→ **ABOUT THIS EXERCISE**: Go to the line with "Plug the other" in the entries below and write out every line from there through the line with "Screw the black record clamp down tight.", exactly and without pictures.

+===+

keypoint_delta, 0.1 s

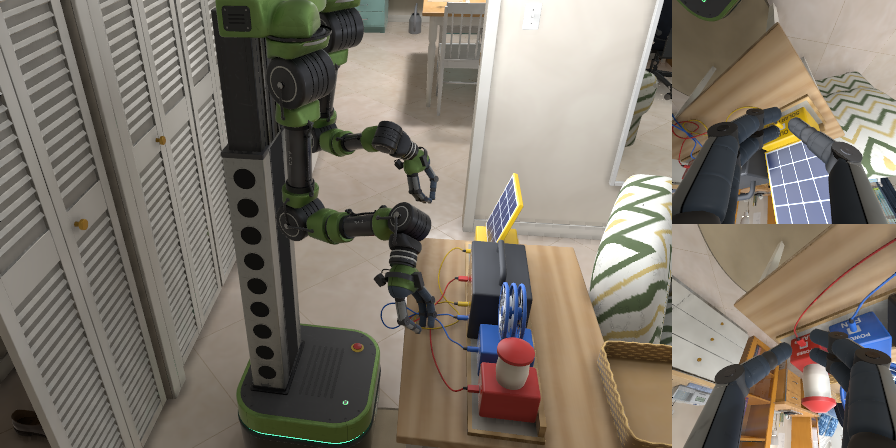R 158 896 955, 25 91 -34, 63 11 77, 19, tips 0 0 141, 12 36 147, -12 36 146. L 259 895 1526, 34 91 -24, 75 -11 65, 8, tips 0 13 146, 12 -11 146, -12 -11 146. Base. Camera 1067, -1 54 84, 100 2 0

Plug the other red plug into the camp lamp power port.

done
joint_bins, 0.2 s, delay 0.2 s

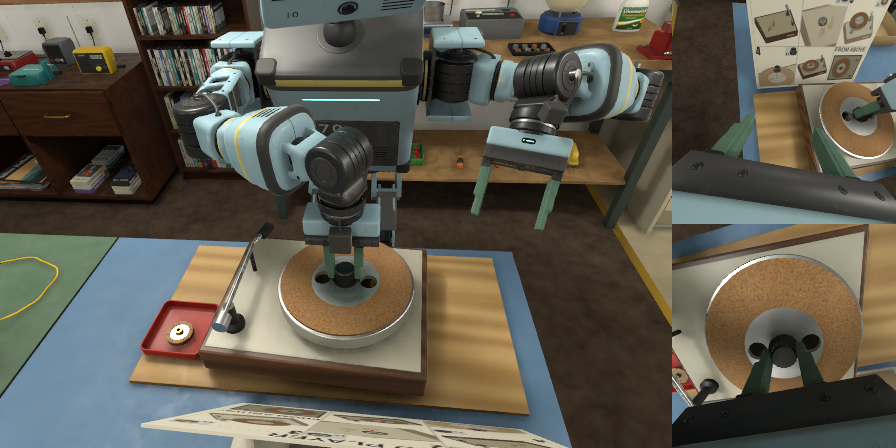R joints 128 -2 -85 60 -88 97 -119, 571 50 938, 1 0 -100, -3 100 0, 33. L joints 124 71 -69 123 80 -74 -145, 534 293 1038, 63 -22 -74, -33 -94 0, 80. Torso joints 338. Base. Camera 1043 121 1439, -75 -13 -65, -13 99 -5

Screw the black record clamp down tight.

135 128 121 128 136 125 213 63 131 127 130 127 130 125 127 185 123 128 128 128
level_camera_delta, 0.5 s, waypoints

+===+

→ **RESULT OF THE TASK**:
Plug the other red plug into the camp lamp power port.

done
joint_bins, 0.2 s, delay 0.2 s

R joints 128 -2 -85 60 -88 97 -119, 571 50 938, 1 0 -100, -3 100 0, 33. L joints 124 71 -69 123 80 -74 -145, 534 293 1038, 63 -22 -74, -33 -94 0, 80. Torso joints 338. Base. Camera 1043 121 1439, -75 -13 -65, -13 99 -5

Screw the black record clamp down tight.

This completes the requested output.